Chance The Rapper has shared some kind words for poet Kevin Coval’s forthcoming book, A People’s History of Chicago. Available April 11th, Chano from 79th’s entire introduction can be read below.
There’s no other place on earth where you can go to a centralized space and see thirteen-, fourteen-, fifteen-, sixteen-, seventeen-, and eighteen-year-olds who want to conquer art and music. I left Chicago for a little and went to LA. But have you ever seen a raw-ass tree or a raw-ass plant that’s beautiful, that’s fully bloomed and growing? It can’t fully bloom if you uproot it. If you take it somewhere else, out of its natural environment, it’s not gonna grow the same way. If you take a tree out of the dirt, a Christmas tree, and move it into your crib, it’ll stay that exact same tree for a little while before it starts to wilt, but it won’t grow anymore. You can’t uproot a plant. You have to let it grow. If I were to have grown in LA, I might’ve grown into some shit I’m not supposed to be or just not grown at all, or just peaked. I can reach my peak in Chicago cuz that’s where I was planted and where I can continue to grow.

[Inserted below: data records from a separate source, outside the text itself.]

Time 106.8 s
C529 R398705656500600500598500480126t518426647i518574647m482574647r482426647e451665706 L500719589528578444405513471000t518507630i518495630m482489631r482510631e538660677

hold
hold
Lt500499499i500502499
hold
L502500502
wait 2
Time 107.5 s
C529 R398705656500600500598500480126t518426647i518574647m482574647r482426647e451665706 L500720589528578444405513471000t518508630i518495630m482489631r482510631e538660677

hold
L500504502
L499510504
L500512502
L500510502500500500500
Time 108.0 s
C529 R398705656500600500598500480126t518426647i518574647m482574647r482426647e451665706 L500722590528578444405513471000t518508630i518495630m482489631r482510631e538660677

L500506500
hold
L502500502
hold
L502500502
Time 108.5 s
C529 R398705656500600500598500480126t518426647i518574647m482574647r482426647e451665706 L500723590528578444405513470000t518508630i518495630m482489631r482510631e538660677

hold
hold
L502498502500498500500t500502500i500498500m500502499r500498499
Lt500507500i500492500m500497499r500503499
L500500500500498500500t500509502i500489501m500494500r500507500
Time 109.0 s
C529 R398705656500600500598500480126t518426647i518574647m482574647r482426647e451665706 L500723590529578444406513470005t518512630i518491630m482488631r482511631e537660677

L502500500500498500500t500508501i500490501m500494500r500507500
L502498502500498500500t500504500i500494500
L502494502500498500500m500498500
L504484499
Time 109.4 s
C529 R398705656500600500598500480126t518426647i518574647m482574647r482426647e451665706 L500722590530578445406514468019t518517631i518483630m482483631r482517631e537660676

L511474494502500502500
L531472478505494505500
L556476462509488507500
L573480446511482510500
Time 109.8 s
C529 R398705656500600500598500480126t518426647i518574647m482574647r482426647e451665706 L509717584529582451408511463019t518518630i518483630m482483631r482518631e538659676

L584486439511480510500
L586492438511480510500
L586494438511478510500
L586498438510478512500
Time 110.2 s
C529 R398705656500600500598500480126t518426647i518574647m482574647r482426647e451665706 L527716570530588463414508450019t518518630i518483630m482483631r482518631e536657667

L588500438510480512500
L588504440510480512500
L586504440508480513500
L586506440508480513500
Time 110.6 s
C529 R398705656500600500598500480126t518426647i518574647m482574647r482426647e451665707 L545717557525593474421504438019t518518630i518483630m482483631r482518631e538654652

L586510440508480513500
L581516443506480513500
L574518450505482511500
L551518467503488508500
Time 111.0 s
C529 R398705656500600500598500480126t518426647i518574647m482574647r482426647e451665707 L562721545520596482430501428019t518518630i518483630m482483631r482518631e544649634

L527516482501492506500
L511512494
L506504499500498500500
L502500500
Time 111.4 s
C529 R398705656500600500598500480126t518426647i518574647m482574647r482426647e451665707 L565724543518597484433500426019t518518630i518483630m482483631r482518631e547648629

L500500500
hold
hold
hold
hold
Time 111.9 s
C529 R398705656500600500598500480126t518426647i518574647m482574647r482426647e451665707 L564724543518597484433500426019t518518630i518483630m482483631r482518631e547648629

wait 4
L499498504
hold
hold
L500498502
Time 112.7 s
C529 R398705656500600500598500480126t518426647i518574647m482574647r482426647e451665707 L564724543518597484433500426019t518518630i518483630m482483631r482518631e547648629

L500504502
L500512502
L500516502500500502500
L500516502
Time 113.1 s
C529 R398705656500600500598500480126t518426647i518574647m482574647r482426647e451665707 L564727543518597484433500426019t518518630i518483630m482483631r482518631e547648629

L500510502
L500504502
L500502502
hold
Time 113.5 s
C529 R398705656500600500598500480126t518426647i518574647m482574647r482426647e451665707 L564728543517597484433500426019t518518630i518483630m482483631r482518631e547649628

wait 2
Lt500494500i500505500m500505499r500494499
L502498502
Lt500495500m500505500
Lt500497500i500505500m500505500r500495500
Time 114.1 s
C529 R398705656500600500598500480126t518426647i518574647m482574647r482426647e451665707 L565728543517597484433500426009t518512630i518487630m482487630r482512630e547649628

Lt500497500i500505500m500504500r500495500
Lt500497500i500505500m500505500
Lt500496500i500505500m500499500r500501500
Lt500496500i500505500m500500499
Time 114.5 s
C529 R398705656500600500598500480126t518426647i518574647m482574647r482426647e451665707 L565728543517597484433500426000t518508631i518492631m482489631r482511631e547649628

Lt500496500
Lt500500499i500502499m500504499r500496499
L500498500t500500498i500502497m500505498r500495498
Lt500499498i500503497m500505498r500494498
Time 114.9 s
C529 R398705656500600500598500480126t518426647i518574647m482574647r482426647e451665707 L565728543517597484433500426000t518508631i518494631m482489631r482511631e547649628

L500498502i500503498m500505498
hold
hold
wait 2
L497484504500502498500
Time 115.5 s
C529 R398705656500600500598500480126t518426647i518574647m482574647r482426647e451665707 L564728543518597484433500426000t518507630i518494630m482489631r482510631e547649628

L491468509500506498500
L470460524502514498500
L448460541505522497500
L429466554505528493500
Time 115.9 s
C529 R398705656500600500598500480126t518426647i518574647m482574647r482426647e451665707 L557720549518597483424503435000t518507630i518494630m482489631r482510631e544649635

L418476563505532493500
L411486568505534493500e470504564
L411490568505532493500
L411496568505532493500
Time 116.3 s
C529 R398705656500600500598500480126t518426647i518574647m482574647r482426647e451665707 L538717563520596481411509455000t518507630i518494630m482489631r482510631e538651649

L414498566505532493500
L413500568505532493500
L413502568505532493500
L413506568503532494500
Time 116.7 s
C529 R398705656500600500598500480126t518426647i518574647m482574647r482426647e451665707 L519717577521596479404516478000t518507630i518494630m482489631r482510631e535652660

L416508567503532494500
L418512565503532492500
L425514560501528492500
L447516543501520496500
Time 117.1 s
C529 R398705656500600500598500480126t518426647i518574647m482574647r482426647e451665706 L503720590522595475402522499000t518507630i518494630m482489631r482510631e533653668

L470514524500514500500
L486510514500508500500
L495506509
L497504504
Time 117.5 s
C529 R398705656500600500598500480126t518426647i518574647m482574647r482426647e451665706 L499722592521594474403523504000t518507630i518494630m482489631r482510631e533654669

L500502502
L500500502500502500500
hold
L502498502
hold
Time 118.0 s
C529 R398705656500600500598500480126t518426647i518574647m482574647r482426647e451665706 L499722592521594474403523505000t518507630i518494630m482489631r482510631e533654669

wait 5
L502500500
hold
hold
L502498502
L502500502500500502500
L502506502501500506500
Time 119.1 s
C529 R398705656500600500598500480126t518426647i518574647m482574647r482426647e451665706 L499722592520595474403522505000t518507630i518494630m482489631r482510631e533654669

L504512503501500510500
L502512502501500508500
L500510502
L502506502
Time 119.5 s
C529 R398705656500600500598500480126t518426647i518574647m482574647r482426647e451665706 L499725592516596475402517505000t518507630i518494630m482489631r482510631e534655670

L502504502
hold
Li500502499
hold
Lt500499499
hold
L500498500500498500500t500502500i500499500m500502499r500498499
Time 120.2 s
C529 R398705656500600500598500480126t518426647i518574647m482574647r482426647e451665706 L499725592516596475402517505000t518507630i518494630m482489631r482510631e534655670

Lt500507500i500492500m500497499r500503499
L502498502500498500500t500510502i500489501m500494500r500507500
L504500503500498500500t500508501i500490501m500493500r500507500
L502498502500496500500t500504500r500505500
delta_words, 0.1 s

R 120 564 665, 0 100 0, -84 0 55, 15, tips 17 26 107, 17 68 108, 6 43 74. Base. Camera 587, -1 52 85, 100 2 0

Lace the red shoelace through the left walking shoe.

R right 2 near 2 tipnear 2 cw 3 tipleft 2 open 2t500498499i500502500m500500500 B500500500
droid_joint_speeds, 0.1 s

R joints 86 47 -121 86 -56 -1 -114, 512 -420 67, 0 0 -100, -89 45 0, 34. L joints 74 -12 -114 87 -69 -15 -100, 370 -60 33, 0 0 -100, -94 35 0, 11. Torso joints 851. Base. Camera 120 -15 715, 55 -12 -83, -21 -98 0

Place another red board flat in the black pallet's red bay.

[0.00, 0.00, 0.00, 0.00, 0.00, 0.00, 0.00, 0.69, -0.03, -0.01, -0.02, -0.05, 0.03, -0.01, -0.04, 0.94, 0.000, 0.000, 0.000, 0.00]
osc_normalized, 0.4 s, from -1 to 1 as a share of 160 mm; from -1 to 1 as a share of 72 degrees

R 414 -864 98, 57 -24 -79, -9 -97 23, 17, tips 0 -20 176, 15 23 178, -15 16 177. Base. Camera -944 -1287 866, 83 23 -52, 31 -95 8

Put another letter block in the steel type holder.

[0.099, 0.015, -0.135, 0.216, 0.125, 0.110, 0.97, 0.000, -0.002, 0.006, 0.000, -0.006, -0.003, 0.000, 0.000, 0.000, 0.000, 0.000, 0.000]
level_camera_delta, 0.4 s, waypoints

I had planned on living in LA, but when I was out there going to parties and feeling that vibe, I thought it was ungodly, it wasn’t true to who I was born to be or what I was supposed to grow to be. Being there made me realize this is not where I’m supposed to get my biggest experiences. As sad as I ever was in LA, the lowest I’ve ever been, it’s not where my lowest was supposed to be. The highest I’ve been, the happiest I’ve been in Los Angeles, was not where my life’s happiest moments were supposed to be. Being happy means doing what you are supposed to do, being exactly who you are supposed to be. My god, my inner understanding, whatever it is that guides me, had me recognizing that I’m not supposed to be there.
We have a head start. If you’ve been in that building once, in the Harold Washington Library, one time, you know. Harold Washington. The first Black mayor of Chicago. A very powerful man. A very connected man.
A very humble and grounded man. A household name who died in office while at work. His library is in the center of downtown, in the center of the Loop, where all the trains meet. For us to walk into that building is astounding. My dad volunteered for Harold Washington. That’s how he got his record expunged. That’s how he dodged the system. Years later, he has a library named after him and I could walk in from the cold and experience this temple.
From the age of fourteen, I was trying to go against the grain, to grow into a time and period where it’s dope to be anti-establishment, where it’s dope to not just accept all the answers that are given to you but to look for your own answers. I am trying to push that. I’m trying to push that to other people who didn’t get taught that. As kids that grew up in the’90s and early 2000s, we are able to ask questions like What’s going on? Who are the people leading us? Who are those people teaching us? What are they telling us? How are they able to tell us that? Who are they and where are they coming from and is it the truth? I’ve been taught to be a critical thinker, and I was able to say this doesn’t feel right. Having the understanding I’ve been blessed with, I’ve been able to discern that that shit is not right, that it doesn’t feel right, that it doesn’t seem right.
I met Kevin Coval at an orientation at Jones College Prep, the first time I ever went into my high school cuz I didn’t check it out beforehand. I just signed up for it and applied. So my first time going up to the school was for the Louder Than A Bomb team orientation and Kevin was doing a writing workshop. Though I didn’t make my slam team or to Louder Than A Bomb, Kevin ended up being very instrumental to me.
Kevin Coval is my artistic father. He mentored my friends Malcolm London and Dimress Dunnigan and Fatimah Warner and got me shows, and those shows got me a little bit of bread and the confidence to continue and take the craft seriously. In a lot of ways he was the other side of Brother Mike for me, and anybody from Chicago knows what that means and how big a statement that is. He was that for me and for a lot of people.
Kevin made art a job to me. He made me feel like it was real. He made me feel like the competition was real. He made me feel that the money was real. He made me feel that the love and the fans were real. And if I didn’t have him in my life I would’ve been complacent. He took me out of that space and made me understand what it is to be a poet, what it is to be an artist, and what it is to serve the people.